6. Practice mindful tasting, seeing, and smelling. Focusing on the specifics of something you see, eat, or smell helps children strengthen critical neural pathways and learn to concentrate more effectively, according to tips from The Hawn Foundation. Education specialist Rebecca Fishman Lipsey suggests having a mindful tasting experience: “Encourage your kids to select a food item, look at it, smell it, imagine what it might taste like, hold it between their teeth, place it on the tongue, and eventually savor the food.” This builds kids’ language and descriptive skills, as well as focused attention and mindful behavior.
7. Sing it out. Singing stimulates the vagus nerve at the back of the throat which relaxes the body, according to Kristen Brown, founder of Happy Hour Effect, in a television news interview about five fun ways to de-stress your kids. Her other ideas for reducing stress: Dancing, drawing, and laughing.
8. Give them “vitamin G.” Children who spend more time in green spaces have lower stress levels, according to tips from The Hawn Foundation. Outdoor experiences promote cognitive development and are often linked to heightened imagination, curiosity, and a sense of wonder. Go on a nature walk together and smell the grass, listen to the birds, and collect leaves.
9. Teach them how to visualize their emotions—and let the bad ones go.

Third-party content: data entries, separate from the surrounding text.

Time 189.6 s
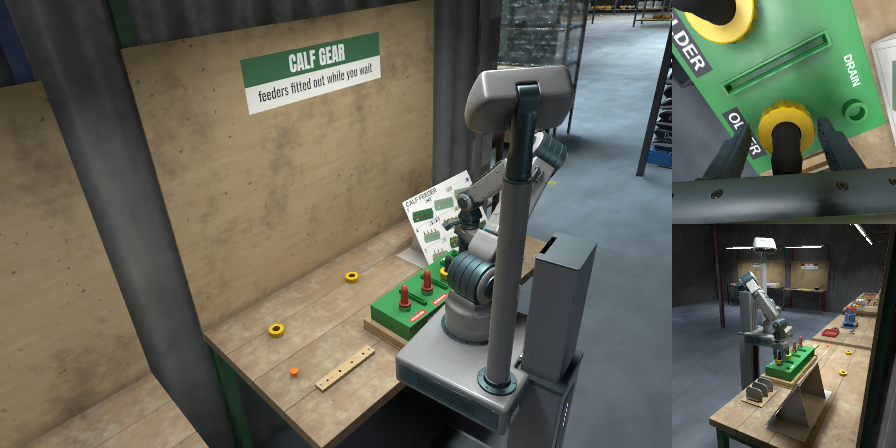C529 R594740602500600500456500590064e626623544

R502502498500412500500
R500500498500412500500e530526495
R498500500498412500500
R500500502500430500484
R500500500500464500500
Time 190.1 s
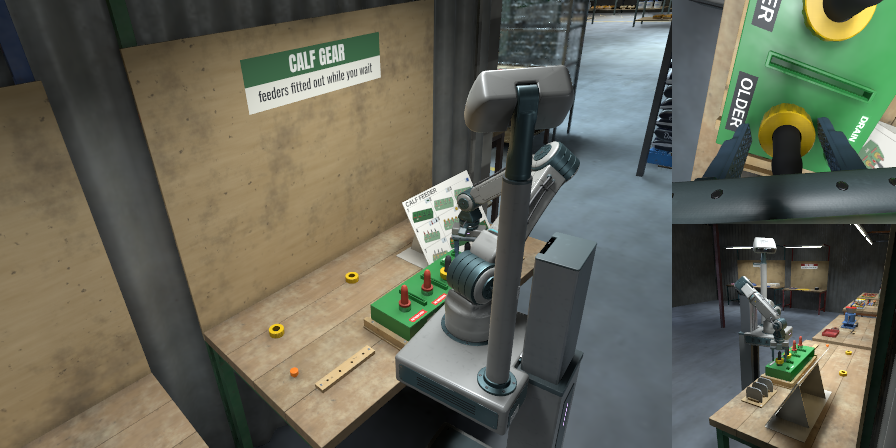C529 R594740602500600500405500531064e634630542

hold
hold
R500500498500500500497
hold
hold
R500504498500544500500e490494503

Giving kids something to do with distressing feelings can help them manage those feelings, says Beth Block, a marriage and family therapist in Austin, Texas, in a RealSimple.com article. Have kids imagine filling bubbles—real or pretend—with negative feelings and watch them float away.

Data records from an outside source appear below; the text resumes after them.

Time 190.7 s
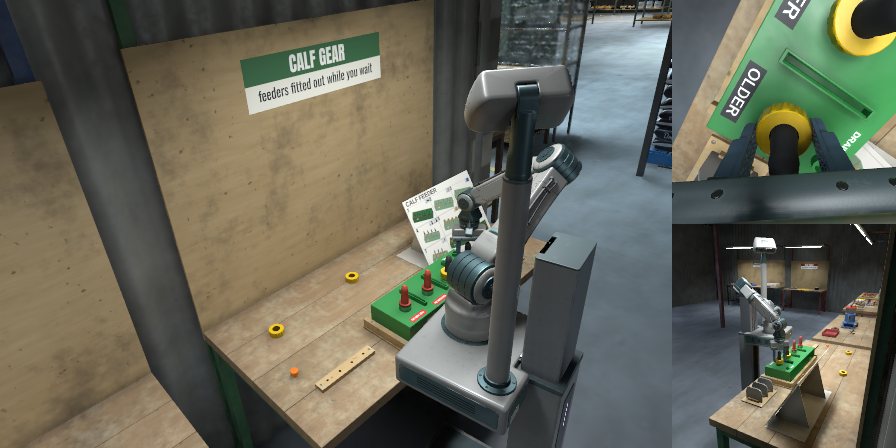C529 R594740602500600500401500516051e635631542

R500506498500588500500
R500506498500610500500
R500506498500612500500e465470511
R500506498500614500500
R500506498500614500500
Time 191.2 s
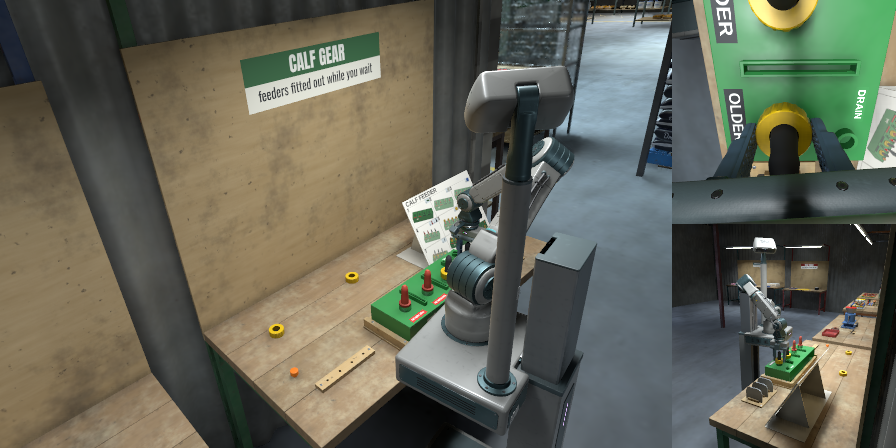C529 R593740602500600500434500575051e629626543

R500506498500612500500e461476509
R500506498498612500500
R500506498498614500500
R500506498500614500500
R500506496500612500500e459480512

10. Repeat soothing words. This is the kid version of a mantra that involves the calming repetition of certain special words, says RealSimple.com. Combine deep breathing with repeating the phrase “I am relaxed” aloud. Your child will eventually be able to do this exercise silently, so she can use it to feel calm anywhere and anytime.
11. Meditate with your child. A Handful of Quiet: Happiness in Four Pebbles presents a meditation practice perfect for children developed by Zen master and Nobel Peace prize nominee Thich Nhat Hanh. In the meditation technique, four pebbles representing a flower, a mountain, water, and space are used to introduce children to the practice of mediation and provide them with skills they can use any time they feel stressed. Read an explanation of the process on MyMeditativeMoments.com or watch a video at PlumVillage.org.